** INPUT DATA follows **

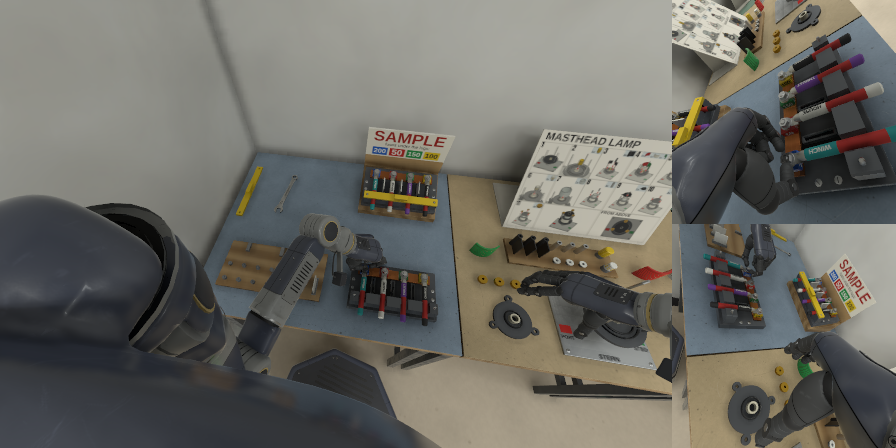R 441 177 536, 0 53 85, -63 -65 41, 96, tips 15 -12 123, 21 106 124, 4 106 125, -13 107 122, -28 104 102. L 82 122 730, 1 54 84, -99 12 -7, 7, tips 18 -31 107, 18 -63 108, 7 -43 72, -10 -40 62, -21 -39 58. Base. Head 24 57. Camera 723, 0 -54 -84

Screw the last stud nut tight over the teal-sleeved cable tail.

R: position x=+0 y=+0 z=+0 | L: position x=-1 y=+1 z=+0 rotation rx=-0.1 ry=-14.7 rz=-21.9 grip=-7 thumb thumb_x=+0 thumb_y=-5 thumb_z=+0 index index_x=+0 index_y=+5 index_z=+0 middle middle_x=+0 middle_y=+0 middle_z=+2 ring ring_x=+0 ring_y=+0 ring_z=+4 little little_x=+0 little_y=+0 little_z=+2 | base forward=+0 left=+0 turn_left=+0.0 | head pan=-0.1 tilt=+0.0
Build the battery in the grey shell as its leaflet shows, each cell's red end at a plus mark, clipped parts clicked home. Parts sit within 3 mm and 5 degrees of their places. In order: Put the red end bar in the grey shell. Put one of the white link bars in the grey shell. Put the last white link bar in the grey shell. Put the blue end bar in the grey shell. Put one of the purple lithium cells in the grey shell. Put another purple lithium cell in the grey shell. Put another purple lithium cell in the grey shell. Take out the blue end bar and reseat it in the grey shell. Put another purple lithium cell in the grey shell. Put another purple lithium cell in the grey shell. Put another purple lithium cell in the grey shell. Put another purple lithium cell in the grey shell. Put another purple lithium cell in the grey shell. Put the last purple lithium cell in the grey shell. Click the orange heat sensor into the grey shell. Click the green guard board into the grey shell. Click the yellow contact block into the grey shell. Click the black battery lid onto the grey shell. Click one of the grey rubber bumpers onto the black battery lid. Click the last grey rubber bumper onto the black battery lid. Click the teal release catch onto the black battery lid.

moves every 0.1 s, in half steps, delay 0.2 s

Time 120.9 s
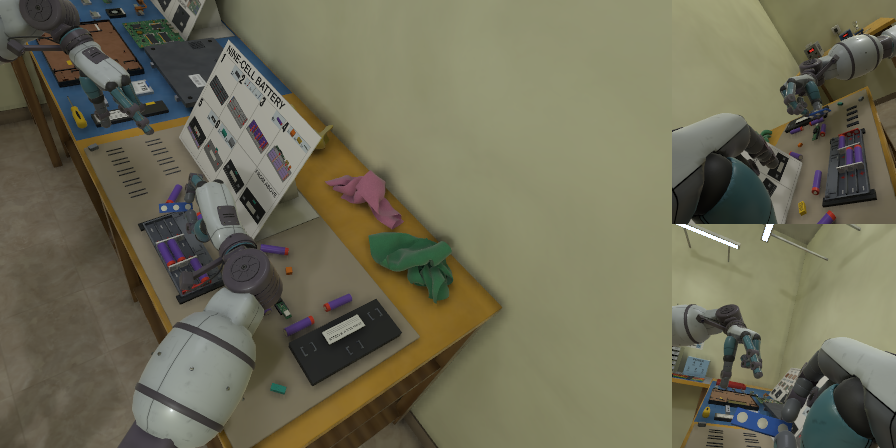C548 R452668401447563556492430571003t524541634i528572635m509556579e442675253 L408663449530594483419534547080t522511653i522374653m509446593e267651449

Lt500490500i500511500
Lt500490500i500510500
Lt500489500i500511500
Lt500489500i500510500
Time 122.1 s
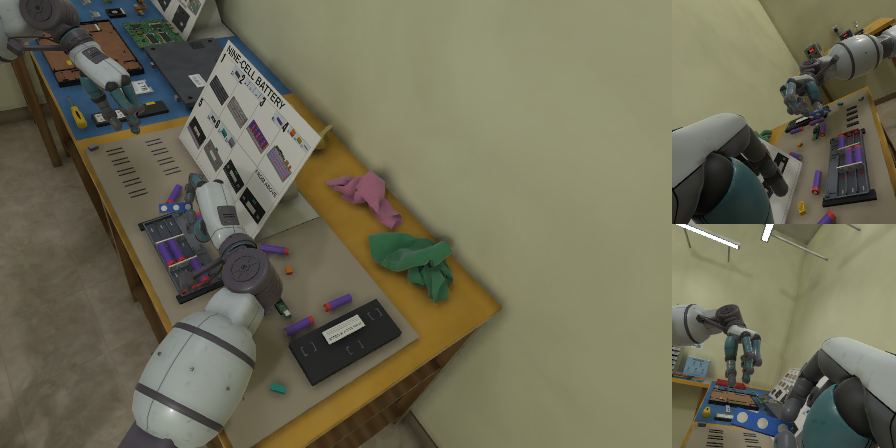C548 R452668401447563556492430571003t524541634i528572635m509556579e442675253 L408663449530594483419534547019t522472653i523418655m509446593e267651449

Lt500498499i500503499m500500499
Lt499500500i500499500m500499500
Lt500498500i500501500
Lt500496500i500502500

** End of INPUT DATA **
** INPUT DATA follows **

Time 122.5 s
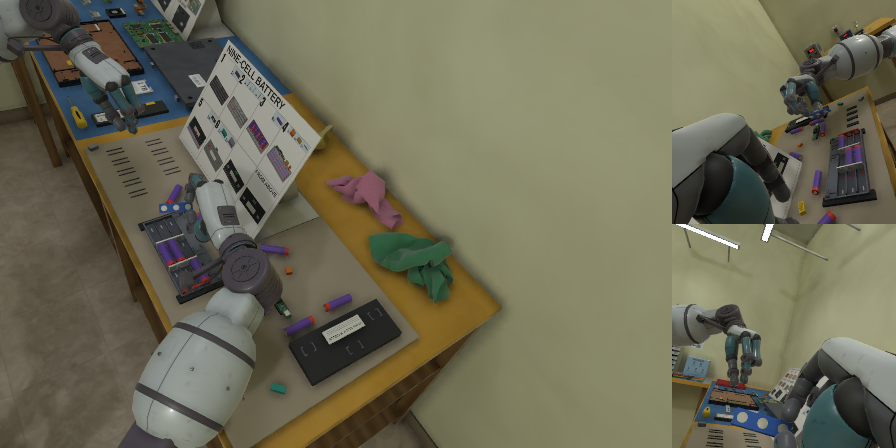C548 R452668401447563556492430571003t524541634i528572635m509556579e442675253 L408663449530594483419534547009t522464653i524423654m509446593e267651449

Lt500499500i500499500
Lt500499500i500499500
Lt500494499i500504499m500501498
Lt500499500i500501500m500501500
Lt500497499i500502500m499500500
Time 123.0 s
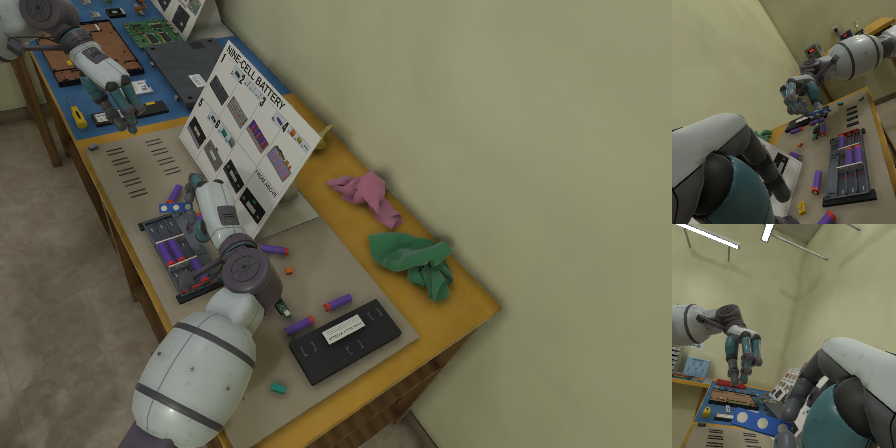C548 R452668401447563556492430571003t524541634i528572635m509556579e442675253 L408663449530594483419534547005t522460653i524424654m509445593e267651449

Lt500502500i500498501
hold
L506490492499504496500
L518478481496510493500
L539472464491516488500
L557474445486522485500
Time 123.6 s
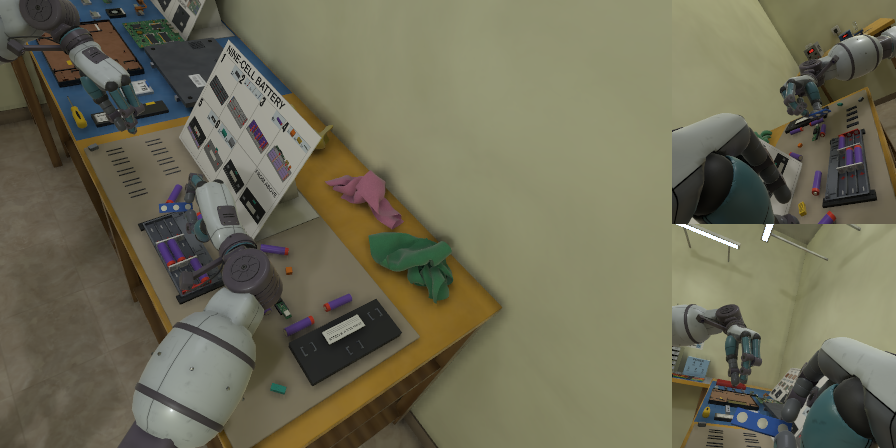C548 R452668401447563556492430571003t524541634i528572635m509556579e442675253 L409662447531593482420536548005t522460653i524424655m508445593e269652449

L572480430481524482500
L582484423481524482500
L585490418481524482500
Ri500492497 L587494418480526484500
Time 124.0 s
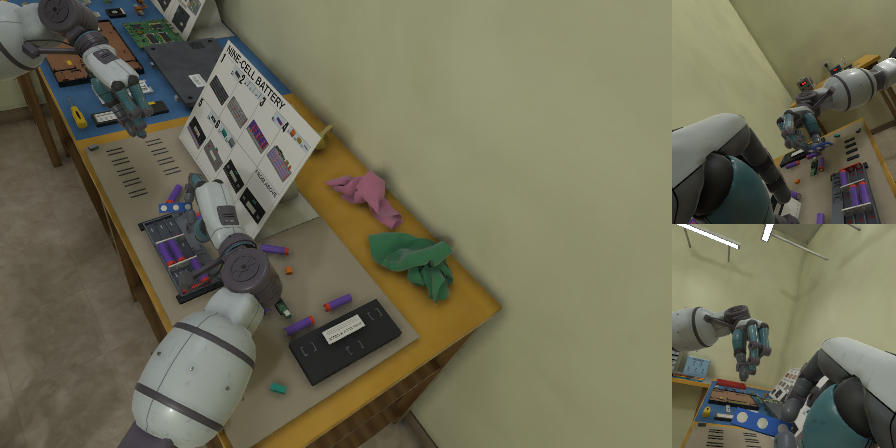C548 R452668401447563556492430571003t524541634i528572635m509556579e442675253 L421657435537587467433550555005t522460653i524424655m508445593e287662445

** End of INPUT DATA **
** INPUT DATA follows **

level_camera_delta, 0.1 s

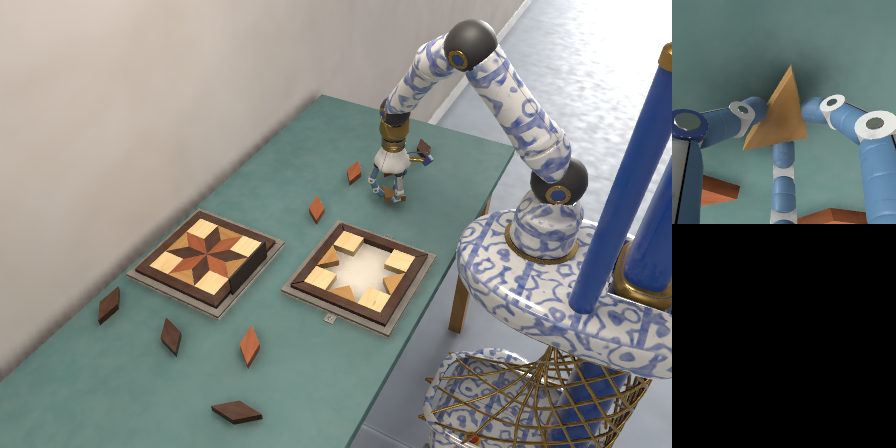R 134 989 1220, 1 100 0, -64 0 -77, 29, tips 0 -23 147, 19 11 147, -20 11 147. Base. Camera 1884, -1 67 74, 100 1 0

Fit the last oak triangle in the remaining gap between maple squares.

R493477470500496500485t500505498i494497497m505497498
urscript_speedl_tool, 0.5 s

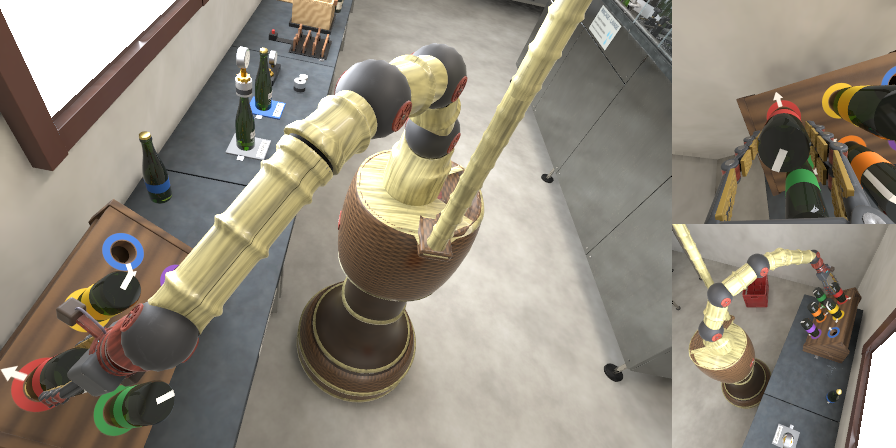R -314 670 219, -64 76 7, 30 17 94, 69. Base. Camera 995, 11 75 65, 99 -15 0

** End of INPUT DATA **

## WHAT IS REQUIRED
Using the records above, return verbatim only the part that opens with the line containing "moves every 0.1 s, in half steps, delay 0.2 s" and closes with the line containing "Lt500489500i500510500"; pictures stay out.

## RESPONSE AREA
moves every 0.1 s, in half steps, delay 0.2 s

Time 120.9 s
C548 R452668401447563556492430571003t524541634i528572635m509556579e442675253 L408663449530594483419534547080t522511653i522374653m509446593e267651449

Lt500490500i500511500
Lt500490500i500510500
Lt500489500i500511500
Lt500489500i500510500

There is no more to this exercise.